The classical tradition of the liberal arts was based on a philosophic understanding of the innate dignity of man and the nobility of his intellect. The Church appropriated that tradition as conducive to the development of the intellectual faculties in submission to revealed Truth. As Newman stated, “Liberal education, viewed in itself, is simply the cultivation of the intellect, as such, and its object is nothing more or less than intellectual excellence” (I.v.9). Newman, however, was also at pains to note that “Liberal Education makes not the Christian, not the Catholic, but the gentleman. It is well to be a gentleman.” Newman continues,
It is well to have a cultivated intellect, a delicate taste, a candid, equitable, dispassionate mind, a noble and courteous bearing in the conduct of life—these are the connatural qualities of a large knowledge . . . but still, I repeat, they are no guarantee for sanctity or even for conscientiousness. . . . Quarry the granite rock with razors, or moor the vessel with a thread of silk; then may you hope with such keen and delicate instruments as human knowledge and human reason to contend against those giants, the passion and pride of man. (I.v.9)
Clearly, liberal education for Catholics must entail the guiding hand and nourishing spirit of the Church in an integral manner, lest both students and faculty eventually fall away from the Truth, as Newman so prophetically described in The Idea of a University: “If the Catholic Faith is true.” Newman asserts,
A University cannot exist externally to the Catholic pale, for it cannot teach Universal Knowledge if it does not teach Catholic theology. This is certain; but still, though it had ever so many theological Chairs, that would not suffice to make it a Catholic University; for theology would be included in its teaching only as a branch of knowledge, only as one out of many constituent portions, however important a one, of what I have called Philosophy. Hence a direct and active jurisdiction of the Church over it and in it is necessary, lest it should become the rival of the Church with the community at large in those theological matters which to the Church are exclusively committed. (I.ix.1)
This is precisely what has come to pass in the vast majority of nominally Catholic colleges and universities in the United States since the Land O’Lakes conference in 1967, with the development of a “second” or “parallel Magisterium” of dissident theologians over and against Rome.
Two years before the founding of Christendom College, Pope Paul VI, in an address to the presidents of Catholic colleges and universities, warned against the secularizing of Catholic universities:
In recent years some Catholic universities have become convinced that they can better respond to the various problems of man and his world by playing down their own Catholic character. But what has been the effect of this trend? The principles and values of the Christian religion have been watered down and weakened; they have been replaced by a humanism, which has really turned out to be a secularization. Morals within the university community have degenerated to the point where many young people no longer perceive the beauty and attractiveness of the Christian virtues.

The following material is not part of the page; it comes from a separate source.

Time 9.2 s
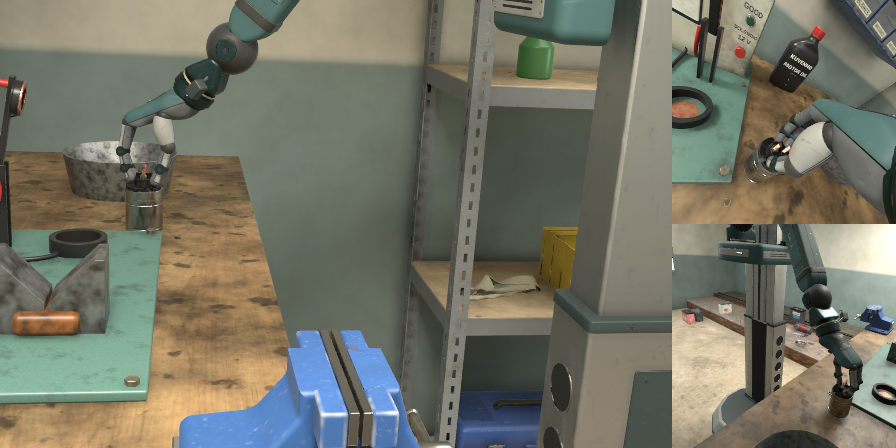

Responding to this crisis in Catholic higher education, our founders established Christendom College on the bedrock of fidelity to the Chair of Peter and its teaching on faith and morals.
Two years after the foundation of Christendom College, and within a year of his ascension to the papacy, Pope John Paul II, on October 7, 1979, defined the mission of the Catholic college as follows:
A Catholic college must make a specific contribution to the Church, must train young men and women to assume tasks in the service of society and to bear witness to their faith before the world, and must set up a real community which bears witness to a living Christianity. Yours is the qualification of affirming God, His revelation and the Catholic Church. The term Catholic will never be a mere label, added or dropped according to pressures. This is your identity. This is your vocation.
At Christendom College, in their academic, spiritual and social lives, the faculty and students aim at living out this Catholic vocation and identity in its integrity.